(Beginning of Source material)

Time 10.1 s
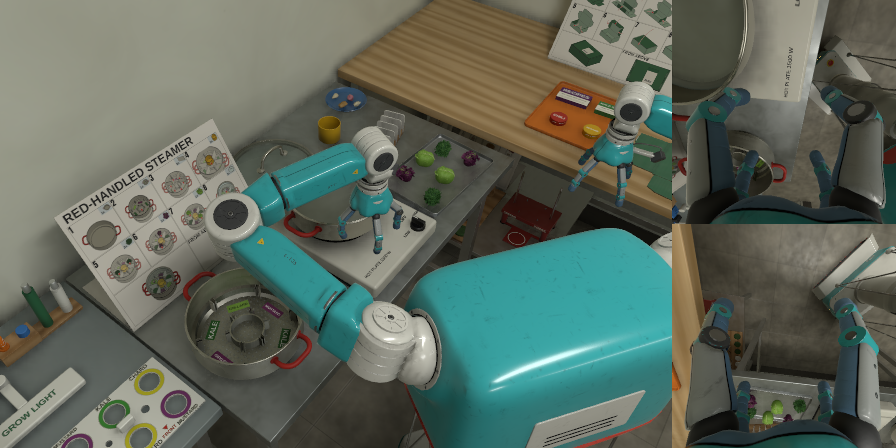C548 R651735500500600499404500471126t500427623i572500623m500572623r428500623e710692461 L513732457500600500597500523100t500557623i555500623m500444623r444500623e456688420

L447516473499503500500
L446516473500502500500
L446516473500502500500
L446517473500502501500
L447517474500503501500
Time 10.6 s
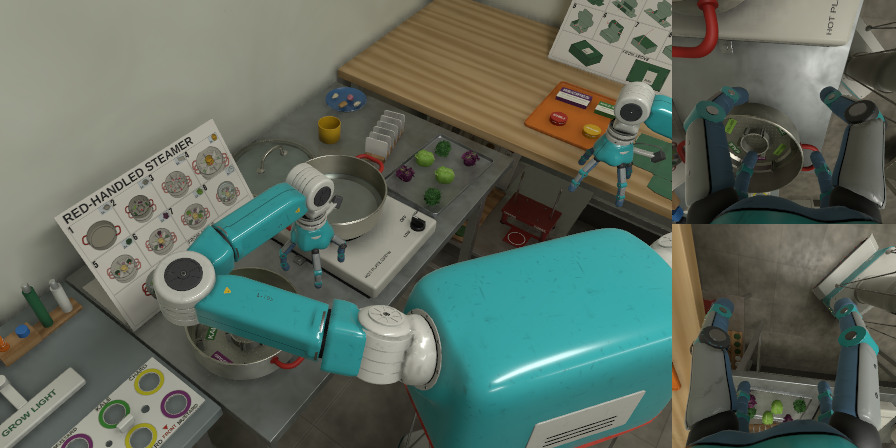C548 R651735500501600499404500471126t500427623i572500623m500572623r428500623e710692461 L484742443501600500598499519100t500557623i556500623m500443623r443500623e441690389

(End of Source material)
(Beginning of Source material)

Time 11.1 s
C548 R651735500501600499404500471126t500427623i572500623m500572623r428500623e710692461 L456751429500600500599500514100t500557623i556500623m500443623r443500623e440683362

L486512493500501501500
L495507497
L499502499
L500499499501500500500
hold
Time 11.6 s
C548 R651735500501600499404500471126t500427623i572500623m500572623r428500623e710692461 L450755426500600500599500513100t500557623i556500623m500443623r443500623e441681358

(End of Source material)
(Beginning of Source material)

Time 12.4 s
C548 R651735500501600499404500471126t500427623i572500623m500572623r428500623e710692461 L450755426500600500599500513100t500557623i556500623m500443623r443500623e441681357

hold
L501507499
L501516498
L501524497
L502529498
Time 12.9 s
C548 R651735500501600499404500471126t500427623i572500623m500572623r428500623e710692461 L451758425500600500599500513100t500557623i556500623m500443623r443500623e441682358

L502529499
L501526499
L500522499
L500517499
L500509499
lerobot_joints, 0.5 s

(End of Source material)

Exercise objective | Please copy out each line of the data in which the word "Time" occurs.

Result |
Time 10.1 s
Time 10.6 s
Time 11.1 s
Time 11.6 s
Time 12.4 s
Time 12.9 s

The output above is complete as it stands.